Feature Passbolt Padloc
Encryption OpenPGP (asymmetric, per-user keys) AES-256 + SRP (symmetric)
Browser extension Yes (required for use) No (web app only)
Mobile apps iOS, Android iOS, Android, Desktop
Team sharing Granular group/user permissions Basic vault sharing
Audit logs Yes (CE) No
LDAP/AD integration Pro only No
TOTP storage Pro only Yes
Tags/folders Pro only (tags) Yes (tags)
API REST API REST API
License AGPL-3.0 (CE) AGPL-3.0
Docker setup 1 container + MariaDB + SMTP 2 containers (server + PWA) + SMTP
GitHub stars ~4,700 ~1,300
Last release Jan 2026 (active) March 2023 (dormant)

Installation Complexity

Passbolt is more complex. It requires MariaDB, SMTP (mandatory — users can't register without email), GPG key volumes, and JWT key volumes. First-user creation happens via CLI command. The browser extension is required to use it.

Padloc is simpler in concept but requires two containers: an API server and a separate PWA frontend. Each needs its own URL/subdomain. SMTP is also required for account creation. No CLI setup needed — everything happens through the web UI.

Both require SMTP, which adds a dependency most self-hosted password managers avoid. Vaultwarden works without SMTP for basic use.

Performance and Resource Usage

Metric Passbolt Padloc
RAM (idle) ~200 MB (app + MariaDB) ~100 MB (server + PWA)
CPU Low Low
Disk ~500 MB (app + DB) ~200 MB
Containers 2 (app + DB) 2 (server + PWA)

Both are lightweight. Passbolt uses slightly more memory due to MariaDB.

Community and Support

Passbolt has an active community, regular releases (monthly), professional support options, and detailed documentation. The company behind it (Passbolt SA) is commercially viable with Pro/Cloud tiers funding development.

Padloc is effectively dormant. The last release (v4.3.0) was March 2023 — over 3 years ago. The Docker latest tag was last updated December 2023. There's no indication of active development. Using Padloc for new deployments is risky.

Use Cases

Choose Passbolt If...

  • You're managing passwords for a team or organization
  • You need audit trails and compliance features
  • OpenPGP-based encryption is a requirement
  • You want active development and security patches
  • You're willing to invest in Pro for LDAP and advanced features

Choose Padloc If...

  • You want the cleanest UI among self-hosted password managers
  • Personal or very small team use (2-3 people)
  • You already have it running and it works for you
  • You don't need browser auto-fill (Padloc has no extension)

Choose Neither If...

  • You want the best overall self-hosted password manager — Vaultwarden is the answer
  • You need browser auto-fill on every platform
  • You want a single-container, no-SMTP-required setup

Final Verdict

Passbolt wins on features, security model, and active development. Padloc wins on UI design but loses everywhere else — and its dormant development makes it a risky choice for new deployments. For team password management, Passbolt is solid. For personal use, skip both and use Vaultwarden.

FAQ

Can I migrate from Padloc to Passbolt?

There's no direct migration path. You'd need to export passwords from Padloc (CSV export), then import into Passbolt. Passbolt supports CSV and KeePass (kdbx) imports.

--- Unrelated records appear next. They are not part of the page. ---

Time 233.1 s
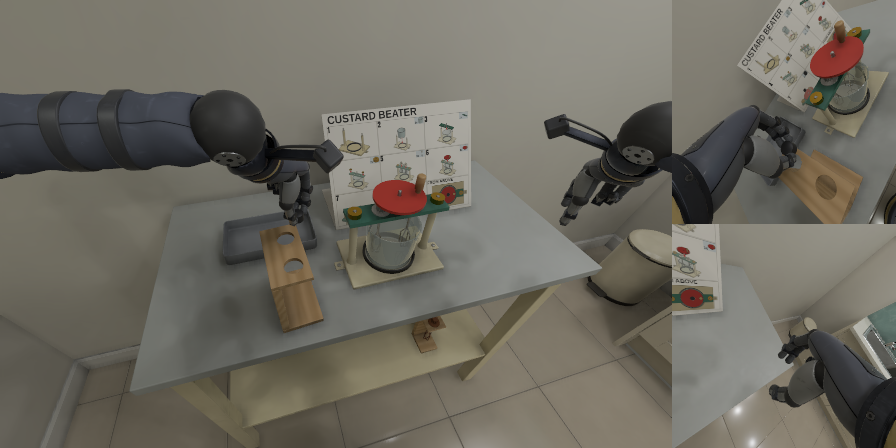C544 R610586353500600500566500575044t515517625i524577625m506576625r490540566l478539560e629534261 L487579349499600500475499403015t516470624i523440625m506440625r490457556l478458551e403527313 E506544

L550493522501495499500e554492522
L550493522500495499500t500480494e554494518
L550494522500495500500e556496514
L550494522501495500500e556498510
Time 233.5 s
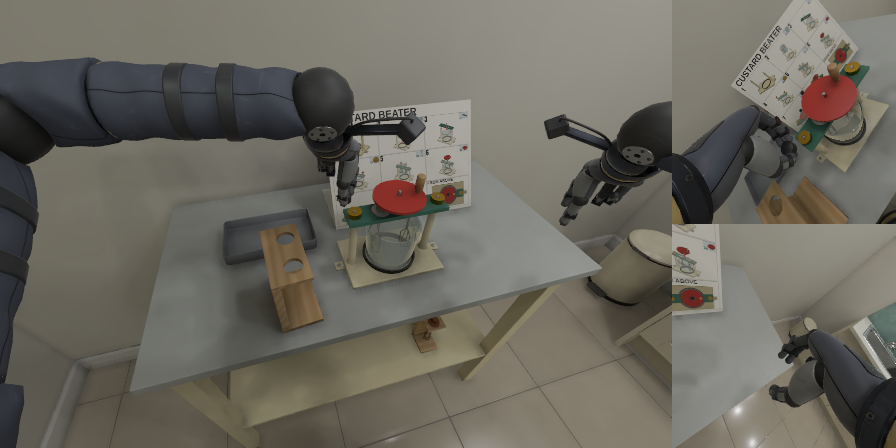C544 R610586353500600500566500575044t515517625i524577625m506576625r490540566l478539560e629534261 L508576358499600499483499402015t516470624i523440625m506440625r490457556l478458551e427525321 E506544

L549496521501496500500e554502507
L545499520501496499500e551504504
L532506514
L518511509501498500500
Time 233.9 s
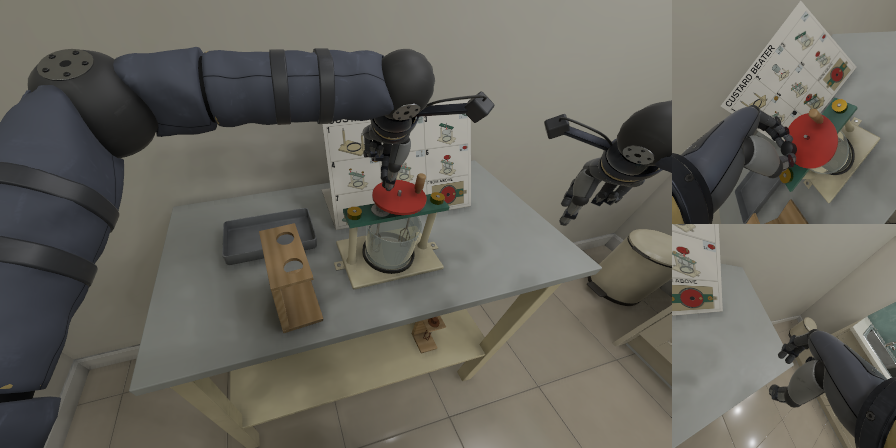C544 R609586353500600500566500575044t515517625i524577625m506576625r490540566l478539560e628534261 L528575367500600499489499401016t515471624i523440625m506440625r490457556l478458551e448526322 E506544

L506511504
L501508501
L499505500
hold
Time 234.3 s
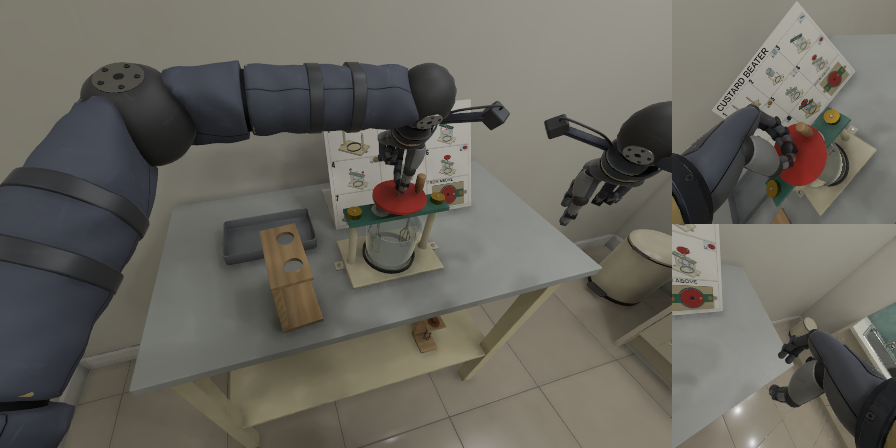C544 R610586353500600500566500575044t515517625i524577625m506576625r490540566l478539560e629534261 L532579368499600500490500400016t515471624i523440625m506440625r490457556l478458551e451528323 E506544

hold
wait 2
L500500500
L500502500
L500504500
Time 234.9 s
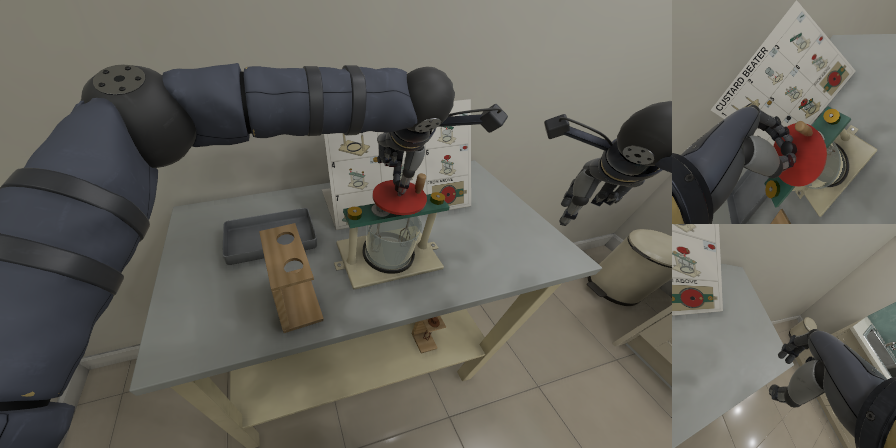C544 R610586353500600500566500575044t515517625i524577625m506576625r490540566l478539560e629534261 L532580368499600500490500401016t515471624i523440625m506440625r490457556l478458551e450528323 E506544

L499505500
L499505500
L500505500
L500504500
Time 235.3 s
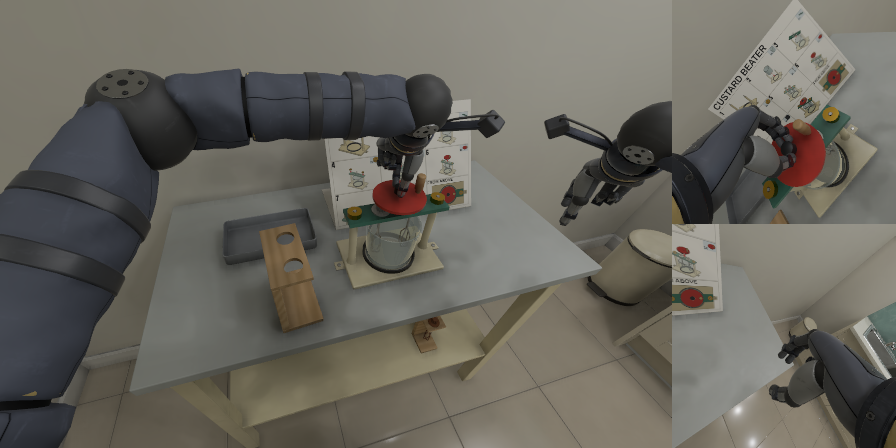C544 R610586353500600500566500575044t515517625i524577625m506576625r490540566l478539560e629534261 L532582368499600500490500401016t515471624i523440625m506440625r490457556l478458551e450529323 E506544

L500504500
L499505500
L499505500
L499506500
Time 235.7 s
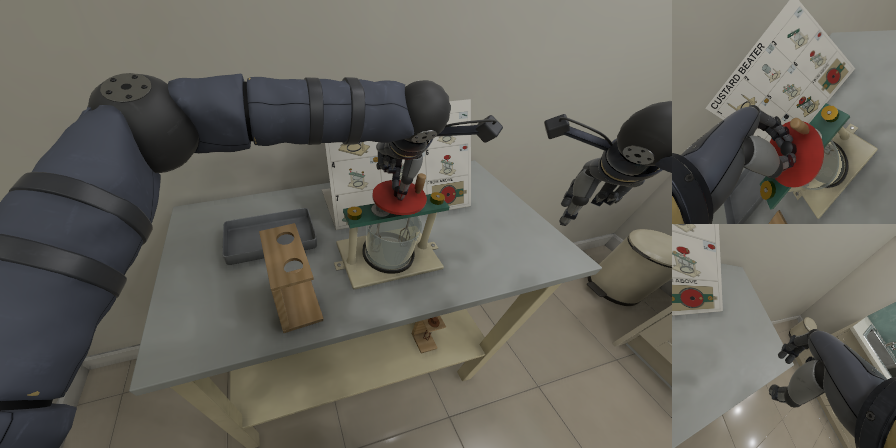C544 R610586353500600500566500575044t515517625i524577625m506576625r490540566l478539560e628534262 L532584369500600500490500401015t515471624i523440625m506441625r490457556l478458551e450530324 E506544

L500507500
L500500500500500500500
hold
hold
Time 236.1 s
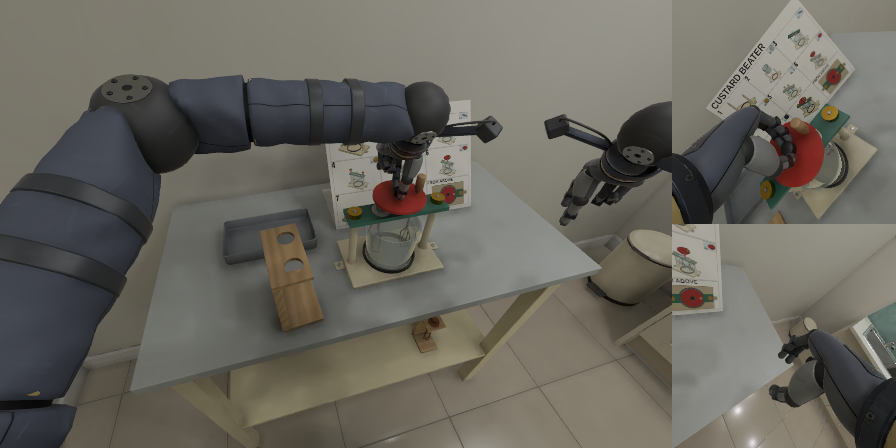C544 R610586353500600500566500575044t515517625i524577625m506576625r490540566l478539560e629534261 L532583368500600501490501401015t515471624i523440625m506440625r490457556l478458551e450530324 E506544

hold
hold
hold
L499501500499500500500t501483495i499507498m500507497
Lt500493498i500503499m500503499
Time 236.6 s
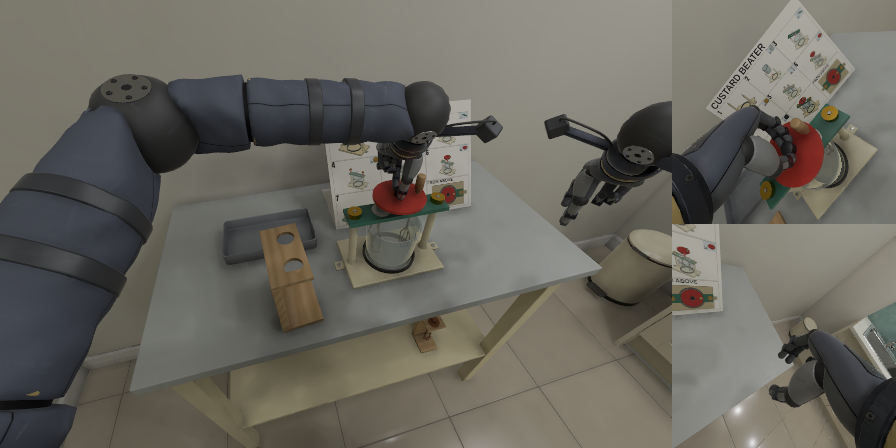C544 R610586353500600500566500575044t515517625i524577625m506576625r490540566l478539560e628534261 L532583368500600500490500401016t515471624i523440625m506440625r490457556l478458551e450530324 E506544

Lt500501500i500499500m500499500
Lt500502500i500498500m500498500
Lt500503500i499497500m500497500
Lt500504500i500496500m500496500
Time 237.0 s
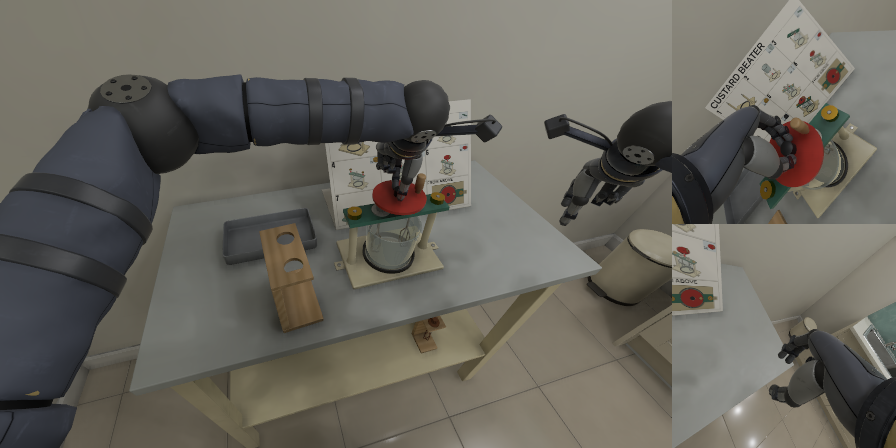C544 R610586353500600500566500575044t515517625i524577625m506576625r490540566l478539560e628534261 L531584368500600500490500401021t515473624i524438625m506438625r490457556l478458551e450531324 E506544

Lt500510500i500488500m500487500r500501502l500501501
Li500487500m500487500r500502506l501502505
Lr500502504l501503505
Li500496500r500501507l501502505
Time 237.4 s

Does either support passkeys?

Neither Passbolt CE nor Padloc support passkey storage. Vaultwarden supports passkeys via Bitwarden client compatibility.

Is Padloc still safe to use?

The encryption is sound, but no security patches have been released since 2023. Any undiscovered vulnerabilities will remain unpatched. For a security-critical tool like a password manager, this is a significant risk.